Created in the digital medium, the artist has used an image of her mother and superimposed it with other images to create layers which have then been painted on.
US-based Nepali artist Youdhishtir Mahajan in his artworks showcased by Gallery Blueprint 12, gives his viewers an opportunity to get all their answers by introspecting and not by looking for them outside.
Using an x-acto knife, he cuts out texts from books and glues them together, leaving his audience with empty space to look at.
"I am interested in language and meaning, so I go to thrift stores and pick up books with titles that speak to me. Then I cut out the individual texts and glue them together in simple geometric forms.
"That way viewers are not preoccupied with the images of the texts and can meditate into nothingness. Instead of feeding them with messages or meanings, I allow them to stare at nothingness and look inwards," he says.
Also looking for his roots is Nepali artist Sanjeev Maharjan at the Nepal Arts Council. In the ruins of his former home that collapsed in the earthquake, Maharjan discovered seeds wrapped in plastic that belonged to his grandfather.
He was intuitively drawn and felt the depth of their connection to his identity.
The emotion is conveyed through a photograph that captured a performance that he did himself where he smothered his bare body with red mud and placed the seeds in a small bowl over himself.
"It indicates that 'this is what remains', while also identifying the vanishing relationship between farmers and land drawn by urbanisation," says Bangdel.
A community-based work that is showcased under the 'Art Projects' section at the fair captures the life - in videos, photographs, permission orders - in the 'No Man's Land' between the borders of India and Bangladesh.

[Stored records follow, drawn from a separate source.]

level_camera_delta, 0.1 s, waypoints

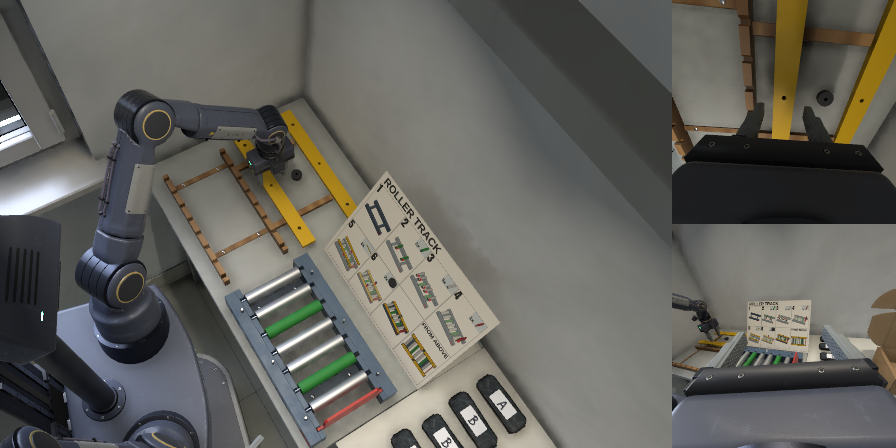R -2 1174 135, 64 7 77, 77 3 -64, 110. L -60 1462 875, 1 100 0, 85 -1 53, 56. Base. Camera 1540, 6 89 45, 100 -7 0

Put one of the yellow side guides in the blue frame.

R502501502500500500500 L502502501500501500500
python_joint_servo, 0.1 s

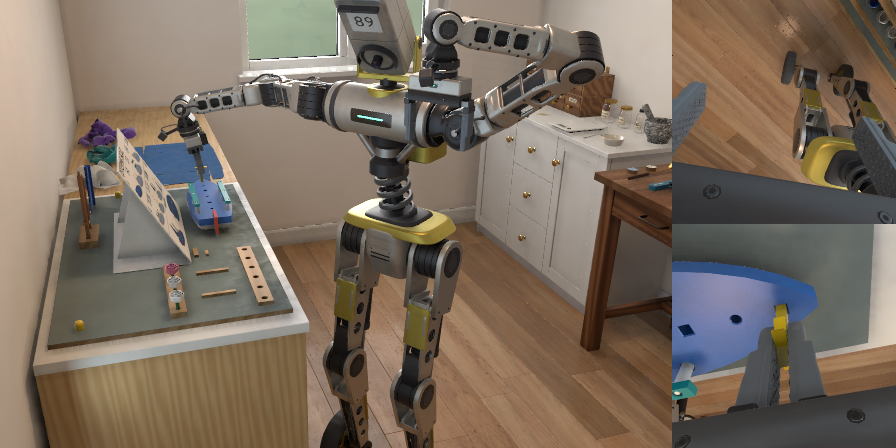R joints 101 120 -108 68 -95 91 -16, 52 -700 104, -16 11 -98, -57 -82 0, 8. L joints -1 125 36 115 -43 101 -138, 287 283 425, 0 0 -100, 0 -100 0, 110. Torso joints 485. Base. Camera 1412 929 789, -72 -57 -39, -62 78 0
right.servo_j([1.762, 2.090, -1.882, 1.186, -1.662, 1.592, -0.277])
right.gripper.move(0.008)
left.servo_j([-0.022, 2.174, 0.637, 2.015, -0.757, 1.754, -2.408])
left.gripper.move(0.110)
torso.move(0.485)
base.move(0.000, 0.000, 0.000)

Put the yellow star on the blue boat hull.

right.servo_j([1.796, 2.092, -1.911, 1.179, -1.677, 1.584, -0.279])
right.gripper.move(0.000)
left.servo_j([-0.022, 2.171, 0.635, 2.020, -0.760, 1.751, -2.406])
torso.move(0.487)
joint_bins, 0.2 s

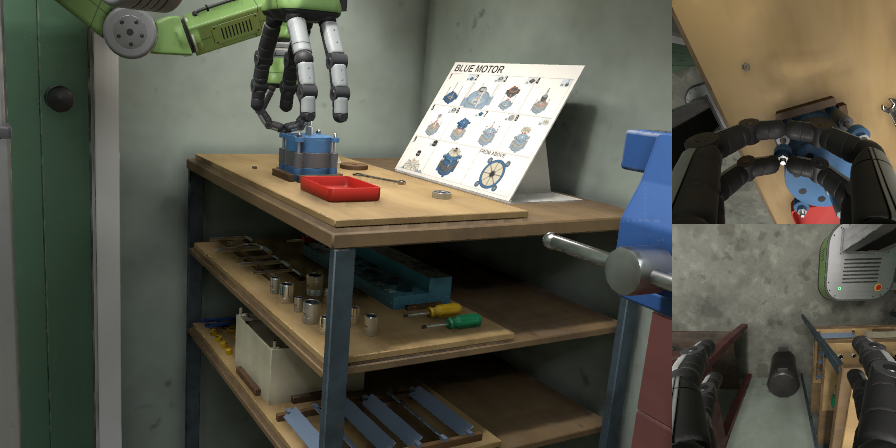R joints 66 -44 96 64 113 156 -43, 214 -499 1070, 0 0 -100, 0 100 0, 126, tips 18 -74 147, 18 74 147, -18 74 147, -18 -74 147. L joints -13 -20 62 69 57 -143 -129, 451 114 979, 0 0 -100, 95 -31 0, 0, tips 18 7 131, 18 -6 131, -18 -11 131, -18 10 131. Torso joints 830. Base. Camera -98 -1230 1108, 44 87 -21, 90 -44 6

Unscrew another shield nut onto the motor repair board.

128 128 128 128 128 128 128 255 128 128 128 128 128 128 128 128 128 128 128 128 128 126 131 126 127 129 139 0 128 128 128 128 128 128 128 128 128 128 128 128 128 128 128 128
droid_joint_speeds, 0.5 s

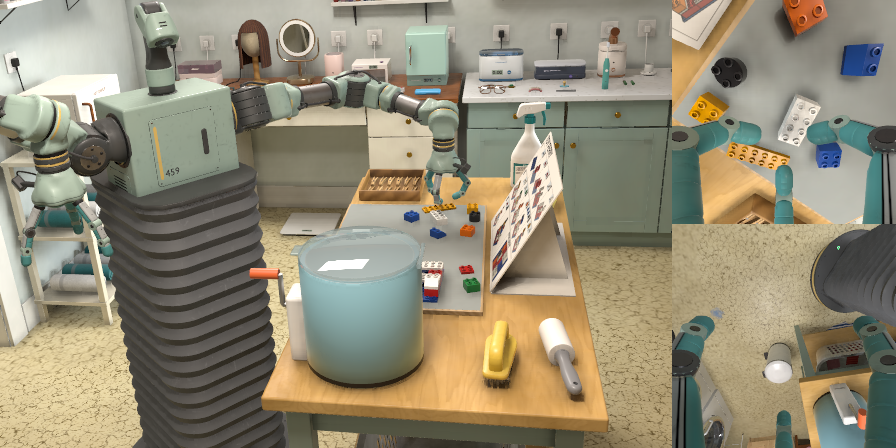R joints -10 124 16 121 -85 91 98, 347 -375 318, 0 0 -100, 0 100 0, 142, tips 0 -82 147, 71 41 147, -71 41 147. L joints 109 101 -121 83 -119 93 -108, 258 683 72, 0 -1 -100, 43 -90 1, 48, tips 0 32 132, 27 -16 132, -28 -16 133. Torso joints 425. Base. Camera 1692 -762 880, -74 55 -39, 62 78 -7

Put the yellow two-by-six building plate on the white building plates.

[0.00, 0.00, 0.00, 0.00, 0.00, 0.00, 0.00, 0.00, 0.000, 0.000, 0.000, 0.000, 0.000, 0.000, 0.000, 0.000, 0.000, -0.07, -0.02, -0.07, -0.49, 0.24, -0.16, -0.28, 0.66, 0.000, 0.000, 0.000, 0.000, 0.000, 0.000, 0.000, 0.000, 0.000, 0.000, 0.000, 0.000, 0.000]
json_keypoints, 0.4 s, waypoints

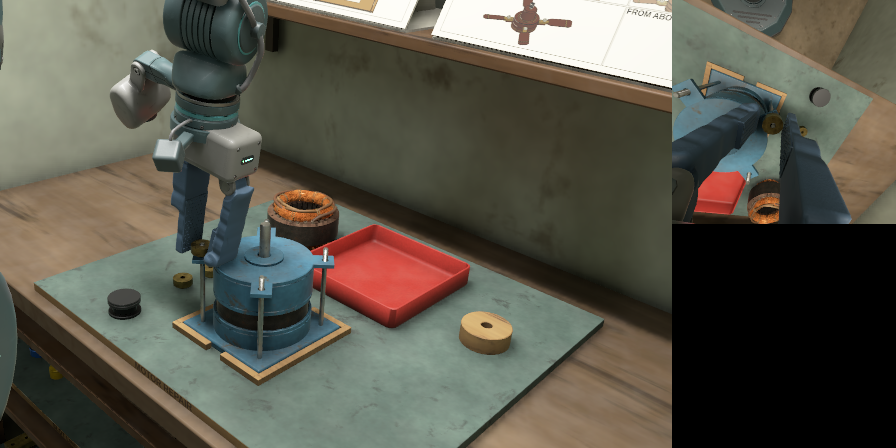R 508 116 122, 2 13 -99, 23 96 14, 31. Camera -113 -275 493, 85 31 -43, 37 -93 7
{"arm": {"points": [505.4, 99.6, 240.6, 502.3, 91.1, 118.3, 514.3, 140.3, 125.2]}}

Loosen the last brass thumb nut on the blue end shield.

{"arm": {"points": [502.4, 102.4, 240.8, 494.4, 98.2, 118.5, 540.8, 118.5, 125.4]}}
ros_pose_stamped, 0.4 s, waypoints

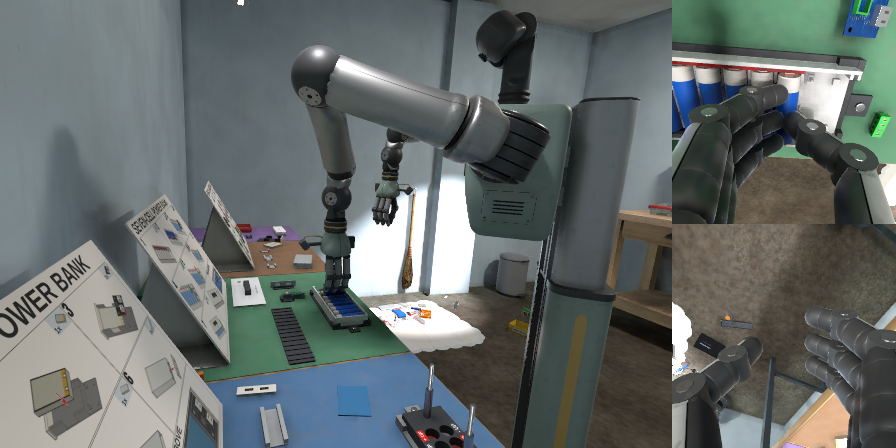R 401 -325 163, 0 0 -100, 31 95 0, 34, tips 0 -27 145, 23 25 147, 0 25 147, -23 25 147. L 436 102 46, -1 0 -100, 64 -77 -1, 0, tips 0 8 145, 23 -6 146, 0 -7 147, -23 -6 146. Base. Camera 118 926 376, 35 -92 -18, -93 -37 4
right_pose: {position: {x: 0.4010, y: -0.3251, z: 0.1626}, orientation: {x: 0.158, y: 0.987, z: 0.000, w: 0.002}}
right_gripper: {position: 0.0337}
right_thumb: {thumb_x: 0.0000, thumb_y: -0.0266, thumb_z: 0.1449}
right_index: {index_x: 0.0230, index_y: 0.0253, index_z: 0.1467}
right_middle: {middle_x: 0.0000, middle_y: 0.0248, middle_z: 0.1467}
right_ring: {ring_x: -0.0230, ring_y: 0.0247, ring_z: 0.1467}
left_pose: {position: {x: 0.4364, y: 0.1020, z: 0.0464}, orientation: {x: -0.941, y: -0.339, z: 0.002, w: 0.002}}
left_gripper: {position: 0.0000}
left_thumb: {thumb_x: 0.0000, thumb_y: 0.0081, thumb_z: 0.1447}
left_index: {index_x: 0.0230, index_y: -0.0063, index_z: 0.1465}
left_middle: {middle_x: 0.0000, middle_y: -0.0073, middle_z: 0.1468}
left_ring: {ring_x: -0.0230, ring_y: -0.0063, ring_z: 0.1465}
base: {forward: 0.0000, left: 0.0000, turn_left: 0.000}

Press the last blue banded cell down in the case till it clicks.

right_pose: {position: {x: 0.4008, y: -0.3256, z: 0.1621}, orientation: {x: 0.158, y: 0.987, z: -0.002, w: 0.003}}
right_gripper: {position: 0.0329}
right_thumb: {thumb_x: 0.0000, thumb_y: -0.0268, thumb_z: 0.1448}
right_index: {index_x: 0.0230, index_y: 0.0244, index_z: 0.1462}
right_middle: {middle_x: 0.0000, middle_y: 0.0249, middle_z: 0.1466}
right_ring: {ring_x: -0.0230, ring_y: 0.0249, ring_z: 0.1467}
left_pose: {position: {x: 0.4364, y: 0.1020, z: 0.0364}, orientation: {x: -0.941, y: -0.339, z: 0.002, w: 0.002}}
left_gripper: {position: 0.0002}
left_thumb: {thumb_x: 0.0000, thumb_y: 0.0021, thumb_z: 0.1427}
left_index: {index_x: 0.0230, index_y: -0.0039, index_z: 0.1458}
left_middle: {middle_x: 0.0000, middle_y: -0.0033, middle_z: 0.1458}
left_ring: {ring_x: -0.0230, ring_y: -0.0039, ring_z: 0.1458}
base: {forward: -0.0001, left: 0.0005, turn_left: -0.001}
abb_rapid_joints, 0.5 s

"The border and the huge fence between India and Bangladesh not only divide similar ethnic groups of people having similar culture, language and history but interrupt the natural flow of biodiversity as well.
"It was an attempt to do the project across the border to shape and understand the strong historical, cultural and sociological contexts that govern in Bangladesh and India," says one of the artists who co-created the project.
The project concentrated on the villages of Bholaganj in India and Puran Bholaganj in Bangladesh, and the hope of the communities meeting each other without passports was realised on March 27 in the physical space of the 'No Man's Land'.
India Art Fair, in its ninth edition, opened to the public today.